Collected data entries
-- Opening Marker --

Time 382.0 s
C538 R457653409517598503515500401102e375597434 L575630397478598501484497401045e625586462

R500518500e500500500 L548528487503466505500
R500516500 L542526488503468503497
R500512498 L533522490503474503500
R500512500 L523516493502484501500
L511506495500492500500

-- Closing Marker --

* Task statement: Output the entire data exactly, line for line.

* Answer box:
Time 382.0 s
C538 R457653409517598503515500401102e375597434 L575630397478598501484497401045e625586462

R500518500e500500500 L548528487503466505500
R500516500 L542526488503468503497
R500512498 L533522490503474503500
R500512500 L523516493502484501500
L511506495500492500500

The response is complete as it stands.